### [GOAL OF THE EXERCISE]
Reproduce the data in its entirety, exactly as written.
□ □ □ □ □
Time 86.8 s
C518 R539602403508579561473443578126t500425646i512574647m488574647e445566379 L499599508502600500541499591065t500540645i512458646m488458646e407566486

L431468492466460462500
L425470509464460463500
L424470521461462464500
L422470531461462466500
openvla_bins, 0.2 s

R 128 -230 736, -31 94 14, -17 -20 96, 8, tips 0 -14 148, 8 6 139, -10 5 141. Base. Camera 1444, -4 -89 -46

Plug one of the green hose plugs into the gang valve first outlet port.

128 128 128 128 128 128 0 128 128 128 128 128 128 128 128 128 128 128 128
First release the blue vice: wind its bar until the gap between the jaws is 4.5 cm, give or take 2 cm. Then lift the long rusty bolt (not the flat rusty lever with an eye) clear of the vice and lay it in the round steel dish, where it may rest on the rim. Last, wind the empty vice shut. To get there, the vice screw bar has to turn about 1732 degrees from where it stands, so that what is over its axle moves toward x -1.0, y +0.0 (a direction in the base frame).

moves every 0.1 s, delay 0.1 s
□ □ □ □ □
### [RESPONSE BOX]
Time 86.8 s
C518 R539602403508579561473443578126t500425646i512574647m488574647e445566379 L499599508502600500541499591065t500540645i512458646m488458646e407566486

L431468492466460462500
L425470509464460463500
L424470521461462464500
L422470531461462466500
openvla_bins, 0.2 s

R 128 -230 736, -31 94 14, -17 -20 96, 8, tips 0 -14 148, 8 6 139, -10 5 141. Base. Camera 1444, -4 -89 -46

Plug one of the green hose plugs into the gang valve first outlet port.

128 128 128 128 128 128 0 128 128 128 128 128 128 128 128 128 128 128 128
First release the blue vice: wind its bar until the gap between the jaws is 4.5 cm, give or take 2 cm. Then lift the long rusty bolt (not the flat rusty lever with an eye) clear of the vice and lay it in the round steel dish, where it may rest on the rim. Last, wind the empty vice shut. To get there, the vice screw bar has to turn about 1732 degrees from where it stands, so that what is over its axle moves toward x -1.0, y +0.0 (a direction in the base frame).

moves every 0.1 s, delay 0.1 s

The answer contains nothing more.